Shetty has since expanded Narayana Hrudayalaya into a network of 12 hospitals located throughout India, and he has plans for five more upcoming, including one for the Cayman Islands. This latter location will likely attract high numbers of U.S. patients, stated a November 2009 Wall Street Journal feature that approvingly called Shetty “the Henry Ford of heart surgery.” The article lauded his record-breaking productivity, which it said “offers insights for countries worldwide that are struggling with soaring medical costs, including the U.S. as it debates major health-care overhaul.” The article noted that the Cayman Islands site is a one-hour plane ride from Miami, Florida, and its procedures would be half the price or less of the same services at U.S. hospitals.
Shetty’s hospitals are reaching out to volumes of patients beyond India, or even the Cayman Islands, by way of another huge cost-saving medical trend: telemedicine. Narayana Hrudayalaya sets yet another medical record as the world’s largest telemedicine provider, courtesy of its array of 800 satellite centers, distributed throughout Malaysia, Pakistan, and 24 other countries. Shetty’s telemedicine outreach began with videoconference facilities through which he would interface with residents of remote towns and villages in rural India. Mobile teams could travel to patients who needed work done in person and then relay the results—both electrocardiograms (electric monitoring of heart activity) and angiograms (imaging of blood vessels and organs) could be transmitted over fiber-optic and satellite links.
“In a country where a bus ticket to the nearest hospital can cost a month’s wages, tele-consultations provide a low-cost solution for Indians who do not have access to medical specialists,” writes the Economist magazine’s Economist Intelligence Unit, adding that satellite link-ups have been enabling Narayana Hrudayalaya to serve many patients in sub-Saharan Africa since February 2009.

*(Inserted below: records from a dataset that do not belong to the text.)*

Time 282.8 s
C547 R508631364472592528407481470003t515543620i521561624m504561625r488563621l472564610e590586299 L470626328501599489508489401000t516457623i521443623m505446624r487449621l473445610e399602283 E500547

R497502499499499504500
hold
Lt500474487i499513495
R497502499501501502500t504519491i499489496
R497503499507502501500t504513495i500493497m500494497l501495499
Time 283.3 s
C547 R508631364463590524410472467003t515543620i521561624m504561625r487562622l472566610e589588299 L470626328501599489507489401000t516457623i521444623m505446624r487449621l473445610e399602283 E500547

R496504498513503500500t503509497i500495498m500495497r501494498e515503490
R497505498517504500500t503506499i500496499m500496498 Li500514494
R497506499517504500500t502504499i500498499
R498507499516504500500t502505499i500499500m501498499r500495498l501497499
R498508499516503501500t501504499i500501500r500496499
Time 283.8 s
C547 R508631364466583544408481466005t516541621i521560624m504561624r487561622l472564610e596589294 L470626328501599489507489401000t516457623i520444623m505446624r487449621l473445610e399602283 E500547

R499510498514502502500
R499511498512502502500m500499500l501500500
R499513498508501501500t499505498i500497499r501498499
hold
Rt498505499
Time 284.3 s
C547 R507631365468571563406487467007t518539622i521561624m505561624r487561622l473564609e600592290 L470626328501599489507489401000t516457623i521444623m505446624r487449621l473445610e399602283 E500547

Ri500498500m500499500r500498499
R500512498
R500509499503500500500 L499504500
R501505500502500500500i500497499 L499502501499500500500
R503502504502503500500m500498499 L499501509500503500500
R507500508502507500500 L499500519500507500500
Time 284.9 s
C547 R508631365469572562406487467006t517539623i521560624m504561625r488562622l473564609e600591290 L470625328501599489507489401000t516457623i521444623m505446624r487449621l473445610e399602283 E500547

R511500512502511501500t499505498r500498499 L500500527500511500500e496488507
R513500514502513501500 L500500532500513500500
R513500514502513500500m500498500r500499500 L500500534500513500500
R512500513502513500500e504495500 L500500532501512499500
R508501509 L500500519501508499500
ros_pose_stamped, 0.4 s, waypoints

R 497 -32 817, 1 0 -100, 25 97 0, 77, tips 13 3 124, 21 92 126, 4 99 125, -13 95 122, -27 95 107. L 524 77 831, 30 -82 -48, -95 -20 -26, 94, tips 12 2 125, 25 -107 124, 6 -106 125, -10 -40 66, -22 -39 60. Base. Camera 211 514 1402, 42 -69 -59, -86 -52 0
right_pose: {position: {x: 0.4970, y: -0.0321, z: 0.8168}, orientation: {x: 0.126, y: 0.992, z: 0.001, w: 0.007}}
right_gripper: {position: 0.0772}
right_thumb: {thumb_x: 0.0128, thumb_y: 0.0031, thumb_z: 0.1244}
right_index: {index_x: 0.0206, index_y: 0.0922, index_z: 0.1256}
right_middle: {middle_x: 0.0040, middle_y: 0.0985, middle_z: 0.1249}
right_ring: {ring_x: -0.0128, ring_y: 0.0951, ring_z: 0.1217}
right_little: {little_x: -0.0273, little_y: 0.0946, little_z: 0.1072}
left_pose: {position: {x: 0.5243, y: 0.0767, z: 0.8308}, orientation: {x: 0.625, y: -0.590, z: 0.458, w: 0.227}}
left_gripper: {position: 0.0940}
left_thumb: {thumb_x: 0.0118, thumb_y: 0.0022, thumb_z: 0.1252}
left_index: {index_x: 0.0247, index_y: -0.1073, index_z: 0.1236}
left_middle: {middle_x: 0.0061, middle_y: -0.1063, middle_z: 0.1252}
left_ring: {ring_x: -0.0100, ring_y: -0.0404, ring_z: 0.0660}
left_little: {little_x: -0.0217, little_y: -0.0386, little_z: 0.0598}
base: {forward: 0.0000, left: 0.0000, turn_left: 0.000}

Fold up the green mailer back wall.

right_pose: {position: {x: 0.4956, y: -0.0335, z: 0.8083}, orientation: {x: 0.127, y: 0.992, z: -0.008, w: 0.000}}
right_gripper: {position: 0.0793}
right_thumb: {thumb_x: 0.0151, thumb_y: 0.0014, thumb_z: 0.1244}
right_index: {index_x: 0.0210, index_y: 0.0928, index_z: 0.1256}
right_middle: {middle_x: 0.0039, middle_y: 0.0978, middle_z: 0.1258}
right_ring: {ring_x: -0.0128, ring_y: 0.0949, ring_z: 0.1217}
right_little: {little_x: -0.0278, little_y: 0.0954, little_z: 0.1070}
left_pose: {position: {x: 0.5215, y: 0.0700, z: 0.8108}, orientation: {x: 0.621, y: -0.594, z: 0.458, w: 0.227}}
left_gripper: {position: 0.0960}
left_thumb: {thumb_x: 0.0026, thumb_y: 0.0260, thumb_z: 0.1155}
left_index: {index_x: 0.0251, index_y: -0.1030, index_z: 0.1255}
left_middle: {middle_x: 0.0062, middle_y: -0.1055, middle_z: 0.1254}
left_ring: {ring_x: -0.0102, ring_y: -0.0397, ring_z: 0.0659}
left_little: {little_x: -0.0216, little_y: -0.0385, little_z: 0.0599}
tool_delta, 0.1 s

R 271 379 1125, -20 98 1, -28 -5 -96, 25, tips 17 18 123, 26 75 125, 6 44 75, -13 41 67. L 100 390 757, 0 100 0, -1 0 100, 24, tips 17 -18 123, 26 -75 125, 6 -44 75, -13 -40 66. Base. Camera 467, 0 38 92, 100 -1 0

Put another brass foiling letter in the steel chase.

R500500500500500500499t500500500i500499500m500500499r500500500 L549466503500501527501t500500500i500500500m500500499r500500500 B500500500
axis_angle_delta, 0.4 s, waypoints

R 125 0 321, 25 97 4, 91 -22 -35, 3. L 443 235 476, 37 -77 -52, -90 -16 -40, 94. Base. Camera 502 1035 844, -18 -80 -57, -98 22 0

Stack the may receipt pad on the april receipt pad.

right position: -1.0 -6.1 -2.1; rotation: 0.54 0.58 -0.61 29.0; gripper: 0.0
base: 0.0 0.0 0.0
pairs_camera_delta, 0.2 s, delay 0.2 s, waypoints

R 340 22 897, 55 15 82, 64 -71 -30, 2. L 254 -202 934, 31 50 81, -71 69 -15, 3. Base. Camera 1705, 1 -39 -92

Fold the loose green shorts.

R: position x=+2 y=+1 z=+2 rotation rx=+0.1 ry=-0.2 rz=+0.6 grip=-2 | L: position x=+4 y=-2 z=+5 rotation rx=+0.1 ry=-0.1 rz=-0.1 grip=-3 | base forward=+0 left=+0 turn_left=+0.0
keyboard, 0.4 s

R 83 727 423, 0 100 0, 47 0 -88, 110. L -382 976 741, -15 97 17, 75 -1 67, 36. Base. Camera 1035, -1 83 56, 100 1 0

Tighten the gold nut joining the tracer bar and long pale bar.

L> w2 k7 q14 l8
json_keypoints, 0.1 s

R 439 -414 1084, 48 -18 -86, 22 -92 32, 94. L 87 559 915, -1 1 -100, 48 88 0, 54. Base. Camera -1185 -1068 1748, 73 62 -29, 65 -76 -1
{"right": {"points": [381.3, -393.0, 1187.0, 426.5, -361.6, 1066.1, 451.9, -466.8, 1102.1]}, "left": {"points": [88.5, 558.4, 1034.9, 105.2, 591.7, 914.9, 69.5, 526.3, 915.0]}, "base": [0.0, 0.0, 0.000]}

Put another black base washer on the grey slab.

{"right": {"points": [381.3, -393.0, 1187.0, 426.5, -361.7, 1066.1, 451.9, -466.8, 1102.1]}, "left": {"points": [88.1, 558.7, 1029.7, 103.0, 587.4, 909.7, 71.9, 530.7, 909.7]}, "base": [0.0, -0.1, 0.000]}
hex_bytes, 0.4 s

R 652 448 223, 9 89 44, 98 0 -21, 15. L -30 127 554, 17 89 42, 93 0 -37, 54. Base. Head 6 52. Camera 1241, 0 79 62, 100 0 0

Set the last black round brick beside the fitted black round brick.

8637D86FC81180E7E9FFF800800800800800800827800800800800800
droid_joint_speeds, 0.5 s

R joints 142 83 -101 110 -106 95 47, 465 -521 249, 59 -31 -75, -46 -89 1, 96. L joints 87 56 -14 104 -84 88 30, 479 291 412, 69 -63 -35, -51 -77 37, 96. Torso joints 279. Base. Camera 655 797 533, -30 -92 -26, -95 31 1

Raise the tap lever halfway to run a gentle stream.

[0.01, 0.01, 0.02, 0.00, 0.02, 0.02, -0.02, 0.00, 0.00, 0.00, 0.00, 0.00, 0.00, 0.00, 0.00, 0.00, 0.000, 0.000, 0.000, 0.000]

The hospital has conducted more than 30,000 tele-consultations so far. Yet Shetty has more progress to make: He intends to take on mobile telemedicine in years to come.
As journalist Steve Brouwer observes in Revolutionary Doctors (Monthly Review Press, 2011), quality medical care had been far too costly for working-class and lower-income Venezuelans in the twentieth century, and overly concentrated in major urban centers.
In 1998, President-elect Hugo Chávez set out to close the accessibility gap. In 2003, with extensive financial and personnel support from Cuba, he unfurled Misión Barrio Adentro (“Mission Within the Neighborhood”), a long-term plan to construct clinics, pharmacies, and other types of medical centers in communities across Venezuela for citizens to receive free health services from doctors living in their own neighborhoods. Visitors at any one could receive checkups, a variety of basic treatments, and advice on healthy living. Another array of diagnostic centers, also distributed throughout at-need communities, would offer surgeries, 24-hour diagnostics, and intensive care, all free of charge.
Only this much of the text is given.